Transition énergétique: pourquoi l’Europe risque une double dépendance vis-à-vis de la Chine
AFP
Devant l’engouement mondial autour des batteries électriques, la patronne du premier groupe minier français Eramet a mis en garde lundi contre un risque de « double dépendance » de l’Europe vis-à-vis de la Chine en matière de transition énergétique, pour l’extraction des métaux rares utilisés dans ces batteries, et pour leur transformation. « L’Europe doit faire attention de ne pas se se retrouver avec une double dépendance chinoise: à la fois sur l’extraction et sur la raffinerie » des métaux comme le manganèse, le cobalt, le nickel ou le lithium, utilisés dans la fabrication des batteries électriques, a déclaré Christel Bories sur BFM Business.
« La batterie d’un véhicule électrique, c’est 40% de la valeur du véhicule, et une grande partie de son poids, ce sont des métaux: nickel, manganèse, cobalt, lithium, les fameuses batteries lithium-ion » a rappelé Mme Bories, architecte depuis quatre ans d’un recentrage du groupe sur son « capital minier exceptionnel » jugé stratégique pour la transition énergétique, au détriment de ses activités métallurgiques. Alors que Volkswagen vient d’annoncer la création de six usines de batteries d’ici 2030, et que l’américain Tesla a déjà commencé la construction de sa propre « gigafactory » en Allemagne, General Motors et le sud-coréen LG viennent aussi d’annoncer le 16 avril vouloir investir 2,3 milliards de dollars dans une usine de cellules de batteries électriques d’ici 2023.
Peu d’acteurs européens
« On parle de gigafactory (de batteries, NDR), mais d’où vont venir les matières premières? » a réagi la patronne d’Eramet, en rappelant qu’il n’y avait « quasiment plus d’acteurs miniers en Europe ». En France, l’Etat « considère Eramet comme un actif stratégique » car « nous avons la chance d’avoir tous ces métaux dans nos mines », a-t-elle fait valoir. Elle a souhaité qu’entreprises et start-up du secteur soient mieux aidées par l’Europe. Et appelé Bruxelles à « faire de la géopolitique, c’est-à-dire ce qu’on appelle de la diplomatie économique pour se lier à des pays qui ont ces richesses-là ». « La Chine fait cela extrêmement bien de façon efficace depuis de nombreuses années et donc a mis la main sur beaucoup de ressources » a noté Mme Bories.

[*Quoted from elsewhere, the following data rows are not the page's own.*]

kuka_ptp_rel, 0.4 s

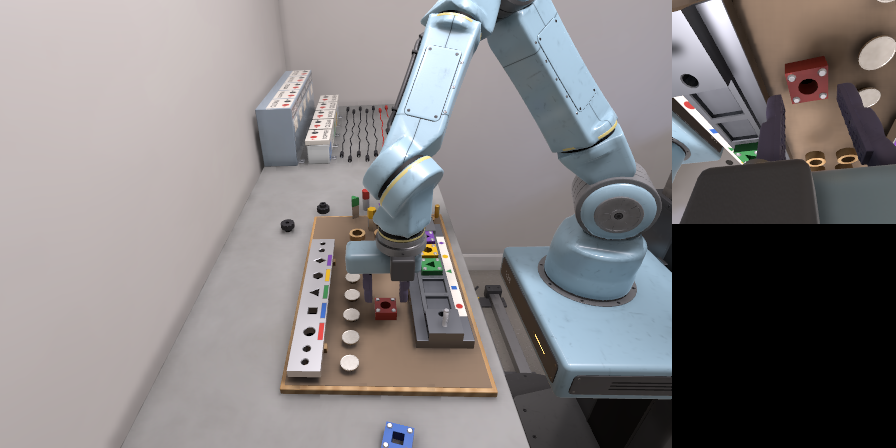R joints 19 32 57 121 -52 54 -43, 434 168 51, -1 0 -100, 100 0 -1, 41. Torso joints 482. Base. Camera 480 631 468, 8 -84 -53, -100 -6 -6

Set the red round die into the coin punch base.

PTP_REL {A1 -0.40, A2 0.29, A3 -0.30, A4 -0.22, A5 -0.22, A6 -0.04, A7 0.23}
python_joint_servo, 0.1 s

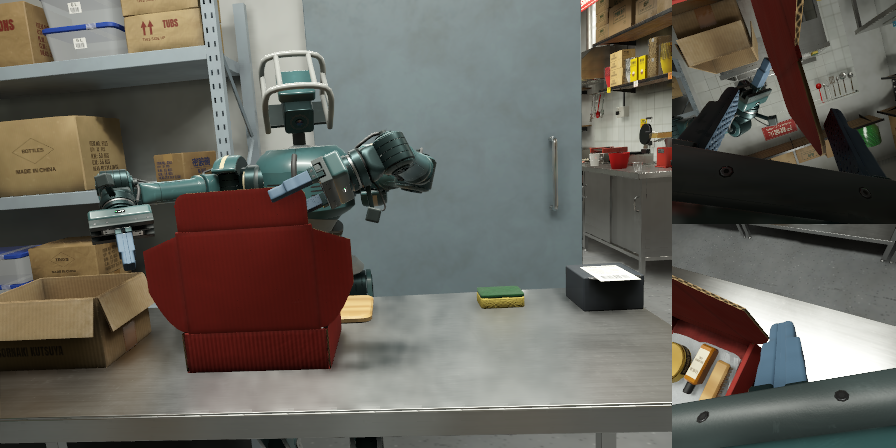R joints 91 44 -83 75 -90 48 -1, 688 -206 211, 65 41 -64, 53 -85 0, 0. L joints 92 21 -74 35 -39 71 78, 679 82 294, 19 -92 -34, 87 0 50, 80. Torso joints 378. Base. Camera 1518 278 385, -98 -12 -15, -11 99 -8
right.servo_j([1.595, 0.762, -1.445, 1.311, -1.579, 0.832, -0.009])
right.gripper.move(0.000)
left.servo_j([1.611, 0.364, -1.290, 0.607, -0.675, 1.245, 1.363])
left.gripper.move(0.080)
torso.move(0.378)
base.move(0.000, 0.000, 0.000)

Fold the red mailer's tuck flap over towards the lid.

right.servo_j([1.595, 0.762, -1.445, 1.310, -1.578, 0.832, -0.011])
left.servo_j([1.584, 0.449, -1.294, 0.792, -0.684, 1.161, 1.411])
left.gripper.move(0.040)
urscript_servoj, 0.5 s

Mais la production doit aussi être « responsable »: « si vous faites des véhicules électriques qui vont réduire votre empreinte carbone, mais que pour les produire, les métaux que vous utilisez sont produits dans de mauvaises conditions environnementales, en y mettant beaucoup de carbone, et en ne respectant pas les droits humains, vous ne gagnez rien», a-t-elle averti. Pour le lithium en particulier, Eramet juge que ses technologies d’extraction sont beaucoup plus « propres » pour l’environnement que les techniques traditionnelles de valorisation basées sur l’évaporation, qui pompent et assèchent des vallées entières en Argentine, en Bolivie ou au Chili.
Lithium: une douzaine de brevets déposés
Le groupe a déposé une douzaine de brevets sur le sujet, notamment celui d’un granulé extrudé qui « attire » le lithium et permet son extraction directe, mais pour l’instant son gisement en Argentine a été « mis sous cocon » durant la pandémie. La croissance de 8% du chiffre d’affaires du groupe métallurgique et minier, annoncée lundi, a été tirée au premier trimestre par celle de ses mines et par la hausse des prix des métaux sur les marchés mondiaux.
Au total, la production de minerais et métaux d’Eramet a vu ses ventes progresser de 18% à 683 millions d’euros de janvier à mars. Celle de minerai de manganèse a augmenté de 17% à 1,5 million de tonnes au Gabon, le chiffre d’affaires relié à l’extraction du minerai de nickel en Nouvelle Calédonie et Indonésie a fait un bond de 58%. La troisième activité minière, liée à l’exploitation de sables minéralisés au Sénégal pour en extraire des oxydes de titane, a vu son activité baisser de 20% au premier trimestre par rapport à celui de 2020.